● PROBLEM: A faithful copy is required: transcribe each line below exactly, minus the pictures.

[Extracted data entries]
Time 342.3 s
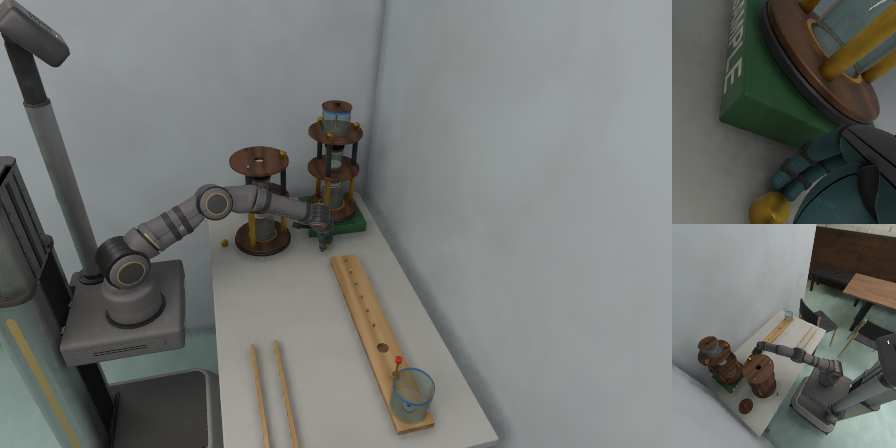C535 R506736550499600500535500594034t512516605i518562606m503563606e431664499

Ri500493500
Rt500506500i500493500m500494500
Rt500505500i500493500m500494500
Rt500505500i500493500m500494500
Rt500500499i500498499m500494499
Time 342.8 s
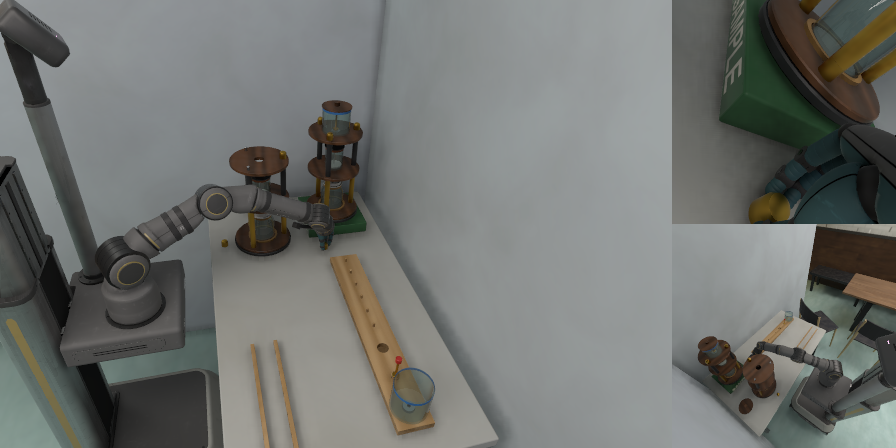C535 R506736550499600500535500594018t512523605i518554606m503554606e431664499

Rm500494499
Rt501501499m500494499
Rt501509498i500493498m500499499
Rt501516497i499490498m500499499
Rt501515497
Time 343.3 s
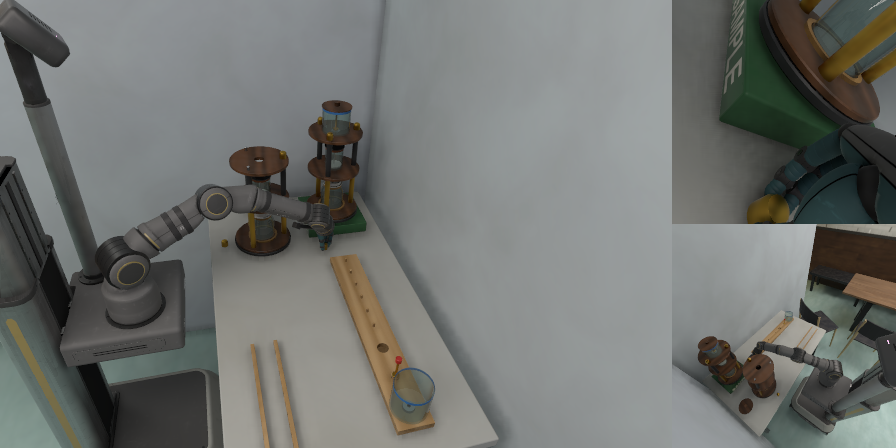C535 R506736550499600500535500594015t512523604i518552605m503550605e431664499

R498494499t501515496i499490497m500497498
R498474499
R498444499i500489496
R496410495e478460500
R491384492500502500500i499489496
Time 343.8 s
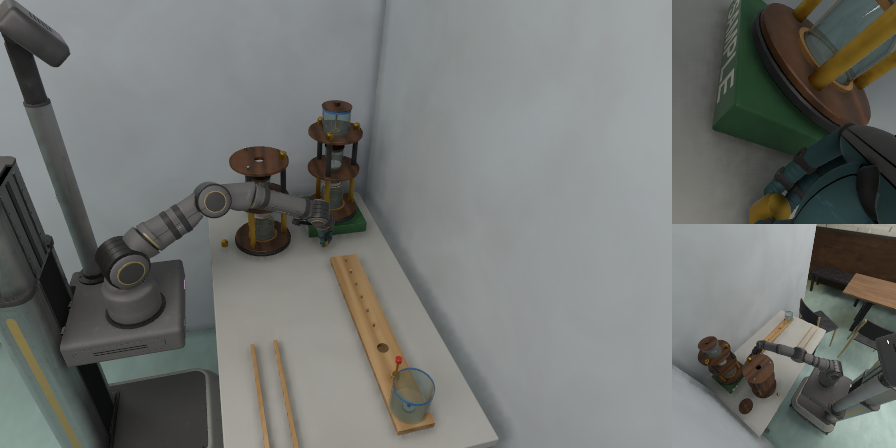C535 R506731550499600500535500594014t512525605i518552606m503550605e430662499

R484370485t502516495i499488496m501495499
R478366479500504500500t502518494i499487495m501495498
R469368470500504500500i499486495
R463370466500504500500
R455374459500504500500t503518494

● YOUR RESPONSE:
Time 342.3 s
C535 R506736550499600500535500594034t512516605i518562606m503563606e431664499

Ri500493500
Rt500506500i500493500m500494500
Rt500505500i500493500m500494500
Rt500505500i500493500m500494500
Rt500500499i500498499m500494499
Time 342.8 s
C535 R506736550499600500535500594018t512523605i518554606m503554606e431664499

Rm500494499
Rt501501499m500494499
Rt501509498i500493498m500499499
Rt501516497i499490498m500499499
Rt501515497
Time 343.3 s
C535 R506736550499600500535500594015t512523604i518552605m503550605e431664499

R498494499t501515496i499490497m500497498
R498474499
R498444499i500489496
R496410495e478460500
R491384492500502500500i499489496
Time 343.8 s
C535 R506731550499600500535500594014t512525605i518552606m503550605e430662499

R484370485t502516495i499488496m501495499
R478366479500504500500t502518494i499487495m501495498
R469368470500504500500i499486495
R463370466500504500500
R455374459500504500500t503518494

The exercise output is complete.